如何使用NLTK在python中获取句子列表的通用标签模式 [英] How to get common tag pattern for sentences list in python with NLTK
问题描述
这里有一个句子列表.使用NLTK,我可以标记句子并获得该句子的标记模式.这样就可以得到整个列表的标签模式,但是我想要的是找出大多数句子都可以匹配的常见标签模式,例如:
Here I have a list of sentences.With NLTK I can tag the sentence and get the tag pattern of that sentences. So as like this I can get the tag patterns for the whole list.But what I wanted is to identify the common tag patterns which most sentences get matched.For example:
-
什么是封装
What is encapsulation
tag pattern : {<WP><VBZ><NN>}
你的婚礼怎么样
How was your wedding
tag pattern : {<WRB><VBD><PRP$><NN>}
您今天的计划是什么
What is your plan today
tag pattern : {<WP><VBZ><PRP$><NN><NN>}
因此上述三句话的常用标记模式(结合正则表达式标记器)是:
So the common tag pattern(Combining regexp tagger) for above threes sentences is:
{<W.+><V.+><PRP.?>?<NN>+} - One "Wh" word,one verb,zero or one pronoun,one or many nouns
所以我想将句子的标记模式概括为普通的标记模式.这就是我想做的事情.
So I want to generalize the tag patterns of sentences to common ones.This is the thing what I wanted to do..
那么有人可以告诉我该怎么做吗?
So can someone tell me how to do that?
推荐答案
听起来您正在使用正则表达式(带有量词),该正则表达式将匹配数据中的所有不同标记序列.虽然这不是一个简单的问题, 我怀疑您的目标是找到一种模式来捕获合法句子的序列,对吗?

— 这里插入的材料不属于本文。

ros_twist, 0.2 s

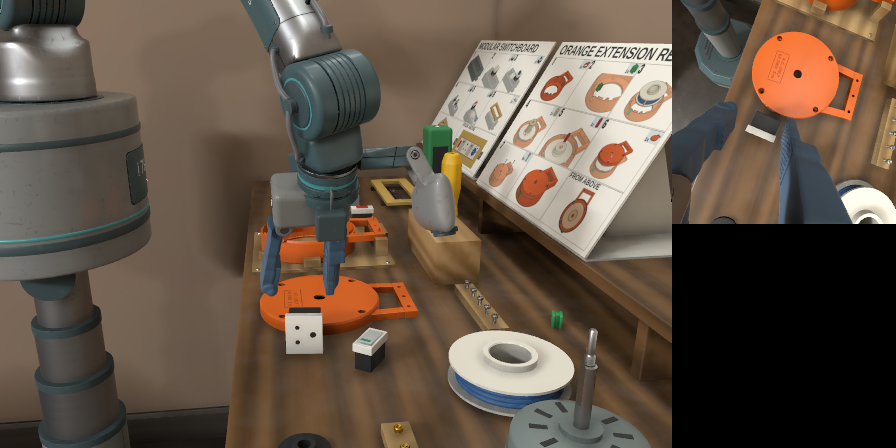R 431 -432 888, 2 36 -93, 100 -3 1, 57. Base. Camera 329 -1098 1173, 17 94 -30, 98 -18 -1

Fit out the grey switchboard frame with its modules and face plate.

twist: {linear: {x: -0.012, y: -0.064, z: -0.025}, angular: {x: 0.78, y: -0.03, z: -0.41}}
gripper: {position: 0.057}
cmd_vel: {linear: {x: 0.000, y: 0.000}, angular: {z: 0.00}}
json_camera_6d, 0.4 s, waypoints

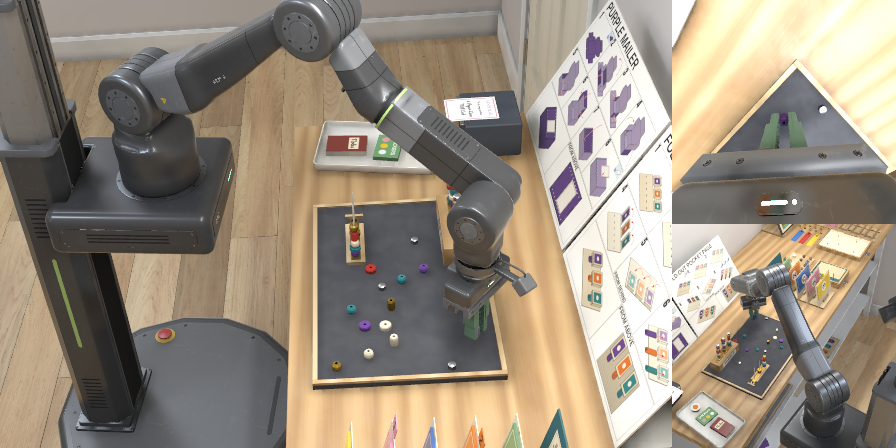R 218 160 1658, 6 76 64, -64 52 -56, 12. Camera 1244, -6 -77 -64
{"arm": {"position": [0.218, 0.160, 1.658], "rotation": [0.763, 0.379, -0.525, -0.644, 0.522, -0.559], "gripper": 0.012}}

It sounds like you are after a regexp (with quantifiers) that will match all the different tag sequences in your data. While this is not an easy problem, I suspect that your goal is to find a pattern that captures the sequences that are legal sentences, is this right?
如果是这样,则正则表达式(通常是有限状态方法)天生就是用于此工作的错误工具.为了甚至开始刻画句子集合的特征,您需要查看上下文无关的语法.看一下有关该主题的NLTK资料.
If so, regexps (and finite-state approaches in general) are inherently the wrong tool for the job. To even get a start on characterizing your sentence collection, you need to look at context-free grammars. Take a look at the NLTK's materials on the topic.
这篇关于如何使用NLTK在python中获取句子列表的通用标签模式的文章就介绍到这了,希望我们推荐的答案对大家有所帮助,也希望大家多多支持IT屋!